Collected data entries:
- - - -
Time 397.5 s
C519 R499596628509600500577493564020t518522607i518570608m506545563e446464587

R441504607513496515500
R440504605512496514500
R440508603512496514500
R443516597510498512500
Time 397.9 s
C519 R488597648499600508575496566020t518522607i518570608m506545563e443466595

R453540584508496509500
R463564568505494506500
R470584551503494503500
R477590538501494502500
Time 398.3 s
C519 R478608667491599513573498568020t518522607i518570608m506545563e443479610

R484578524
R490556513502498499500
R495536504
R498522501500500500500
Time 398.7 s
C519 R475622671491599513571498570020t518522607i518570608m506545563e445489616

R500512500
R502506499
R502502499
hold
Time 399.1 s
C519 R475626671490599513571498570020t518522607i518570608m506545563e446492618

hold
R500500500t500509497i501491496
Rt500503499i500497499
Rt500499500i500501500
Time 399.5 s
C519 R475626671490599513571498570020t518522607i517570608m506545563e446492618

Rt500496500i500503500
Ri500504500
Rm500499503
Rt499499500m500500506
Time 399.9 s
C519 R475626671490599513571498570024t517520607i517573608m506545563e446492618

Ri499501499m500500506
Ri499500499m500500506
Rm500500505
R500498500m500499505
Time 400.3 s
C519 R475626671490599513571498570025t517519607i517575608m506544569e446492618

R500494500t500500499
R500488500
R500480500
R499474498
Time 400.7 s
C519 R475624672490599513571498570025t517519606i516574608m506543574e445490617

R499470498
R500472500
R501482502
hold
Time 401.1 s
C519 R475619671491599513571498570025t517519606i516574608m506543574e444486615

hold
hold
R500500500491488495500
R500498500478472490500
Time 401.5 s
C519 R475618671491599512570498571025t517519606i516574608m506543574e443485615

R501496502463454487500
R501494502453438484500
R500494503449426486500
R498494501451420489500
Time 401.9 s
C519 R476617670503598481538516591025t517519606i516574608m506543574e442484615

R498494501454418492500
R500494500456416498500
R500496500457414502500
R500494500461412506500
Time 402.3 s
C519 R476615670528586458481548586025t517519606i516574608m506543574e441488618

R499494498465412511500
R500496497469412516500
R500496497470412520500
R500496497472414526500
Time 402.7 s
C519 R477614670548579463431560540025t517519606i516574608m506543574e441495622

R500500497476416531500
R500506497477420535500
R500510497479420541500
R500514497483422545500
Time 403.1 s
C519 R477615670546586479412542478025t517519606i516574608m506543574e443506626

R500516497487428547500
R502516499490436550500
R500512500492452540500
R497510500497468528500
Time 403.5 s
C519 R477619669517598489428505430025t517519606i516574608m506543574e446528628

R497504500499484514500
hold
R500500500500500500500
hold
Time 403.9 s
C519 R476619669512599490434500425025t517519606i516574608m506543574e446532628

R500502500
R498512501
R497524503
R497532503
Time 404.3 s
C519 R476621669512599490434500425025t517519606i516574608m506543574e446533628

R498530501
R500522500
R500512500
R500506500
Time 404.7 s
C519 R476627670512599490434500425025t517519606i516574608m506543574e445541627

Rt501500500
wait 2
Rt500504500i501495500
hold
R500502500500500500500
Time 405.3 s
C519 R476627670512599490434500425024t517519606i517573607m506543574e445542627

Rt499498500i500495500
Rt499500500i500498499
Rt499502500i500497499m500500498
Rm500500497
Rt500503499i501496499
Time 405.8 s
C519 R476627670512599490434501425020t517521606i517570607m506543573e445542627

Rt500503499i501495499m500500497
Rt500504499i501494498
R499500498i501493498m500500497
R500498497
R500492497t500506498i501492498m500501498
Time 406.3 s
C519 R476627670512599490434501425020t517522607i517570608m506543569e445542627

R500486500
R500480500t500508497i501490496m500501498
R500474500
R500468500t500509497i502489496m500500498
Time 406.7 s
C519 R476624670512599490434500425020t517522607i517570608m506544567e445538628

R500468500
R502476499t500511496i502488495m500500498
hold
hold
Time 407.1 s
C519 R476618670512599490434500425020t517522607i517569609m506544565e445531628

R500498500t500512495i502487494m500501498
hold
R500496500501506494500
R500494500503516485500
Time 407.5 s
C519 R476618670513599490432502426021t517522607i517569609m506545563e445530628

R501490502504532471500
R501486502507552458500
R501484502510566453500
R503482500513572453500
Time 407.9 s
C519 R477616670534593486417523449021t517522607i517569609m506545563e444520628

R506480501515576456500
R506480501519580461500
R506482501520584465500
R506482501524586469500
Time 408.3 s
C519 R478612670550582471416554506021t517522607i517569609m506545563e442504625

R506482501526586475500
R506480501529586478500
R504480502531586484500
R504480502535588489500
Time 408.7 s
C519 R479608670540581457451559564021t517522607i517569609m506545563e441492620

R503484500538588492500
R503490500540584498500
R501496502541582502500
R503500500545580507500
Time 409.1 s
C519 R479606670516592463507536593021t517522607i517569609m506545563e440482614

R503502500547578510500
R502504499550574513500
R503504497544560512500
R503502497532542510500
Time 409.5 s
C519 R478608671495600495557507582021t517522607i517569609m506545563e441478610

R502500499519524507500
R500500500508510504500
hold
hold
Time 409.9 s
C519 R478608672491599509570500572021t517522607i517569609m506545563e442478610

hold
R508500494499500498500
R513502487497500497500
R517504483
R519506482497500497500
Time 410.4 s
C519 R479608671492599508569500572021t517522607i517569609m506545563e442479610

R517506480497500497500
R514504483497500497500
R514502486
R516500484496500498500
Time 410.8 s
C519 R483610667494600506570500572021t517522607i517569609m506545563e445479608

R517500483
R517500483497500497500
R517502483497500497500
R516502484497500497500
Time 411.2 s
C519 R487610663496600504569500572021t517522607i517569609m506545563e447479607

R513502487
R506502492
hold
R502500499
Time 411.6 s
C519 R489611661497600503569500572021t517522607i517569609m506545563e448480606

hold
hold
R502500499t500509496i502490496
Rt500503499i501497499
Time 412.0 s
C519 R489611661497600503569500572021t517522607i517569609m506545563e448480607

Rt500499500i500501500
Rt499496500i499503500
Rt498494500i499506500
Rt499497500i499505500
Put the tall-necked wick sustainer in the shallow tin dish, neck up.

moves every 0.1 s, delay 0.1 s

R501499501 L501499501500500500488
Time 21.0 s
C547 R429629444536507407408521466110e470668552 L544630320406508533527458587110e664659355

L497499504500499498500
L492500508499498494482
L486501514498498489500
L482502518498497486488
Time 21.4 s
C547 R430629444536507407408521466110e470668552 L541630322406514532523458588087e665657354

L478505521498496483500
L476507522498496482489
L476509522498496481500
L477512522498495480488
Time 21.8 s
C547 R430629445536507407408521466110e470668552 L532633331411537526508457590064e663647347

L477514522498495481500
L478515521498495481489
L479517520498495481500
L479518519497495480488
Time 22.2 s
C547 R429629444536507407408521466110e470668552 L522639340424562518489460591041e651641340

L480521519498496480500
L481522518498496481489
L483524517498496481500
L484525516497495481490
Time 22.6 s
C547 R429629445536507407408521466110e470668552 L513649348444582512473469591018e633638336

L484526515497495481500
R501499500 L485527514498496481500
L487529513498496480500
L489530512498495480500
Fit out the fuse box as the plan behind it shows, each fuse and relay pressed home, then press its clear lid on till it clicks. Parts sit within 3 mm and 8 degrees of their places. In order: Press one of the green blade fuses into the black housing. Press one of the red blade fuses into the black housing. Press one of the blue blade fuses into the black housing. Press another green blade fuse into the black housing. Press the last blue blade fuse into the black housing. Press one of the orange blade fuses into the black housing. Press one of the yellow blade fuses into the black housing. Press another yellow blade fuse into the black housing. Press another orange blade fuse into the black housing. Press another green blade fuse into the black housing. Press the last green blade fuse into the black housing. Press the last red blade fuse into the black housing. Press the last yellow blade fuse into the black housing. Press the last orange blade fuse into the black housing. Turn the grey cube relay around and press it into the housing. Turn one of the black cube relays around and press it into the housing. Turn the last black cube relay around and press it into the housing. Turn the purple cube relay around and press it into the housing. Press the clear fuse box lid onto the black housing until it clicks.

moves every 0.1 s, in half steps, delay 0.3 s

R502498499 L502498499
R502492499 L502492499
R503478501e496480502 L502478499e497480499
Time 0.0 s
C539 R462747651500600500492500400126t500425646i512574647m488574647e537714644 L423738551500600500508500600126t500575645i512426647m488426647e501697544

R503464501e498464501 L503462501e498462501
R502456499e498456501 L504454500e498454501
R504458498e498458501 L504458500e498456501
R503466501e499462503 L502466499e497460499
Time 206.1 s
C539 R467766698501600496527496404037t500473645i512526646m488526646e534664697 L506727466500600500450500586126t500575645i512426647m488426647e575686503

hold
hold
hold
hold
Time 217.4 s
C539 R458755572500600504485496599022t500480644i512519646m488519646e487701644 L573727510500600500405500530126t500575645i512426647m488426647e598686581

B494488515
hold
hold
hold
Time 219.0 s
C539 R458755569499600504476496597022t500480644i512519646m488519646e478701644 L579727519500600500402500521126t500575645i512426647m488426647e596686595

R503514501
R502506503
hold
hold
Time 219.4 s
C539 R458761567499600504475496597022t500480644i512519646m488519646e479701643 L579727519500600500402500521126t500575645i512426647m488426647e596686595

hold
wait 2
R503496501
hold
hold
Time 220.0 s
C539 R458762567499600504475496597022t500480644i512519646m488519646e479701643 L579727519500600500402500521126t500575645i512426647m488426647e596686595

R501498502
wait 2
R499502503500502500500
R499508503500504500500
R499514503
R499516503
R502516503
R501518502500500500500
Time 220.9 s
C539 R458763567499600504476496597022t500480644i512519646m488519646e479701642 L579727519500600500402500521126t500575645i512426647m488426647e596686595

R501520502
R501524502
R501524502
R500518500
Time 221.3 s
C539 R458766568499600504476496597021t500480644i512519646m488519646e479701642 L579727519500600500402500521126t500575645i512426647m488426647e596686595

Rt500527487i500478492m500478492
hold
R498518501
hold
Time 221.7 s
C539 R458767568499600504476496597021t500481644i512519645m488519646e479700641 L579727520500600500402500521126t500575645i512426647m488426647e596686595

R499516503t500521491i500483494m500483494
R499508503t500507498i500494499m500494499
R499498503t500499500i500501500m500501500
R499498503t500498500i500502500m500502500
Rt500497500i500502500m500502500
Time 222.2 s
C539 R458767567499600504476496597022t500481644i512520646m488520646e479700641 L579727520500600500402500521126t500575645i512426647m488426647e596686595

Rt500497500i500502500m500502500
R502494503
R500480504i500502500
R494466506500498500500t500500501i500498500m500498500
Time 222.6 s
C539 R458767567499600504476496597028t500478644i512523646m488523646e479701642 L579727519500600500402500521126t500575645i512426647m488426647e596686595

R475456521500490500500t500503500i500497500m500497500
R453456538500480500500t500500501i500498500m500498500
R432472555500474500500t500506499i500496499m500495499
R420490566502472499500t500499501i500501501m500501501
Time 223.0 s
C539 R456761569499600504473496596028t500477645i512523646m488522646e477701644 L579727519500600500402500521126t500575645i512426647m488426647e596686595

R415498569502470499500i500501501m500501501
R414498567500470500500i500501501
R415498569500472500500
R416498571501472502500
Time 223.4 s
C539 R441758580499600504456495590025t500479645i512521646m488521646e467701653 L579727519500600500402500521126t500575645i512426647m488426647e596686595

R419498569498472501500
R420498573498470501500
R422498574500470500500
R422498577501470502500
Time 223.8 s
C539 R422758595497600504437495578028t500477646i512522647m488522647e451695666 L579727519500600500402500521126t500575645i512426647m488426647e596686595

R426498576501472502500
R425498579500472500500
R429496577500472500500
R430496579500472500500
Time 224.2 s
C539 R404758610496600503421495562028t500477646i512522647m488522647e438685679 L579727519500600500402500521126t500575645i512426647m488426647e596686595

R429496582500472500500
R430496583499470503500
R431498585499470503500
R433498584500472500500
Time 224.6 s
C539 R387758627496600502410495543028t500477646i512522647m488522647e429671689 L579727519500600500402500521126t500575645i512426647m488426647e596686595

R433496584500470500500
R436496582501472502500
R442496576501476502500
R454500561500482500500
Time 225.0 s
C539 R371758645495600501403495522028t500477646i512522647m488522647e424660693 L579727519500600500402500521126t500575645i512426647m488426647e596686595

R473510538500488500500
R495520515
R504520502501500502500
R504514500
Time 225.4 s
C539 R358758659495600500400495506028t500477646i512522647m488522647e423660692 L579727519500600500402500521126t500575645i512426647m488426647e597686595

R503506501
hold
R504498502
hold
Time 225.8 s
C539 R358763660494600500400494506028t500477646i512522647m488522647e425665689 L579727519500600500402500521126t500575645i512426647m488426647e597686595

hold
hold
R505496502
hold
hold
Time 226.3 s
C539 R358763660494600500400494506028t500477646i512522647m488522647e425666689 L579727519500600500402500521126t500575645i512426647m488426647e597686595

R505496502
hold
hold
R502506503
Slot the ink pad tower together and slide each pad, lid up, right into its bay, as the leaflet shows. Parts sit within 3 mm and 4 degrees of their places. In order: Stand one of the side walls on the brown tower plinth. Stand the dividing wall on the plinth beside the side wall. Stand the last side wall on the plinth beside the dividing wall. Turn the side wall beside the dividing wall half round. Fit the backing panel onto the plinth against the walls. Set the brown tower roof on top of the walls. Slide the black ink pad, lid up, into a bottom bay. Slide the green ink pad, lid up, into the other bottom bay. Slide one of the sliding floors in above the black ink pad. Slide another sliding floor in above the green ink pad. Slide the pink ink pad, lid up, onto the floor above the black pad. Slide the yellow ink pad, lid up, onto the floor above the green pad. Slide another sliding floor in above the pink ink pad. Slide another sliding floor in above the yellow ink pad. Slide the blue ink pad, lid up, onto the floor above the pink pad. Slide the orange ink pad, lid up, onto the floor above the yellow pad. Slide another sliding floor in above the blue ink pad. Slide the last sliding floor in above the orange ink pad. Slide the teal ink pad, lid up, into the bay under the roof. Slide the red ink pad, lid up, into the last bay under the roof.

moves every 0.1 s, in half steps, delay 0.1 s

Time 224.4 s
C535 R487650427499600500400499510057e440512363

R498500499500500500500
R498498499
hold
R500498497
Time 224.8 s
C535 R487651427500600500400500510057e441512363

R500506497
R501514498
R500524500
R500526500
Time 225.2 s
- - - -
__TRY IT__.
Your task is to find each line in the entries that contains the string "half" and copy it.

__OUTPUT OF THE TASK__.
moves every 0.1 s, in half steps, delay 0.3 s
Slot the ink pad tower together and slide each pad, lid up, right into its bay, as the leaflet shows. Parts sit within 3 mm and 4 degrees of their places. In order: Stand one of the side walls on the brown tower plinth. Stand the dividing wall on the plinth beside the side wall. Stand the last side wall on the plinth beside the dividing wall. Turn the side wall beside the dividing wall half round. Fit the backing panel onto the plinth against the walls. Set the brown tower roof on top of the walls. Slide the black ink pad, lid up, into a bottom bay. Slide the green ink pad, lid up, into the other bottom bay. Slide one of the sliding floors in above the black ink pad. Slide another sliding floor in above the green ink pad. Slide the pink ink pad, lid up, onto the floor above the black pad. Slide the yellow ink pad, lid up, onto the floor above the green pad. Slide another sliding floor in above the pink ink pad. Slide another sliding floor in above the yellow ink pad. Slide the blue ink pad, lid up, onto the floor above the pink pad. Slide the orange ink pad, lid up, onto the floor above the yellow pad. Slide another sliding floor in above the blue ink pad. Slide the last sliding floor in above the orange ink pad. Slide the teal ink pad, lid up, into the bay under the roof. Slide the red ink pad, lid up, into the last bay under the roof.
moves every 0.1 s, in half steps, delay 0.1 s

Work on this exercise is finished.